I'm talking about issues that seem small but compound into major SEO penalties.
Category pages are three or four clicks deep
Your homepage links to "Products," which links to "Electronics," which links to "Audio," which finally shows headphones. That's four clicks. Google's crawler might not even reach those product pages, and users definitely won't.
Best practice is keeping important pages within three clicks of your homepage. Flatten your structure. If you only have 30-50 products, you might not even need multiple category levels.
No internal linking between related products
Each product page exists in isolation. No "Related Products" section, no "Customers Also Bought" links, nothing. This traps Google's crawler on dead-end pages and reduces how much of your site gets indexed.
Add 3-5 internal links on every product page pointing to related items or relevant blog posts. This helps Google discover more pages and shows topical relevance.
Blog posts aren't connected to products at all
Students write blog content about their niche but never link it to actual products. You write "Best Headphones for Gaming in 2025" but don't link to the gaming headphones you actually sell. Massive missed opportunity.
Every blog post should link to at least 2-3 relevant product pages. This passes SEO value to your money pages and creates conversion paths.
URL structure is a complete mess
URLs like "yourstore.com/product/p=12847?id=blue" tell Google nothing. Clean URLs like "yourstore.com/wireless-gaming-headphones-blue" include keywords and make sense to humans and bots.

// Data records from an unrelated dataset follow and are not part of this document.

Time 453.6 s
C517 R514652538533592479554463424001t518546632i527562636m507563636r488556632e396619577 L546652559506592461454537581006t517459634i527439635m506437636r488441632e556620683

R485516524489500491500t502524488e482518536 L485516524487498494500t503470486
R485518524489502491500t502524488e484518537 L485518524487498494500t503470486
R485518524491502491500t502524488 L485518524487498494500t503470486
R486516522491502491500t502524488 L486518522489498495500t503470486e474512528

Most platforms let you customize this in settings. Do it before launching, because changing URLs later creates redirect headaches.
XML sitemap was never submitted to Google
Google Search Console has a sitemap submission feature. You generate an XML sitemap through your platform or a plugin, then submit it. This tells Google exactly which pages exist and should be crawled. Maybe 30% of student stores actually do this.
Orphan pages with zero links pointing to them
You created a product page but forgot to add it to any category or collection. It exists on your site but has no internal links pointing to it. Google probably won't find it, and if it does, won't rank it well because it seems unimportant.
Run a crawl with Screaming Frog's free version to find orphan pages, then add proper internal links.
The fix takes maybe 3-4 hours total: restructure your categories to reduce click depth, add internal links between related pages, clean up URLs, and submit your sitemap. Do this before worrying about backlinks or content marketing.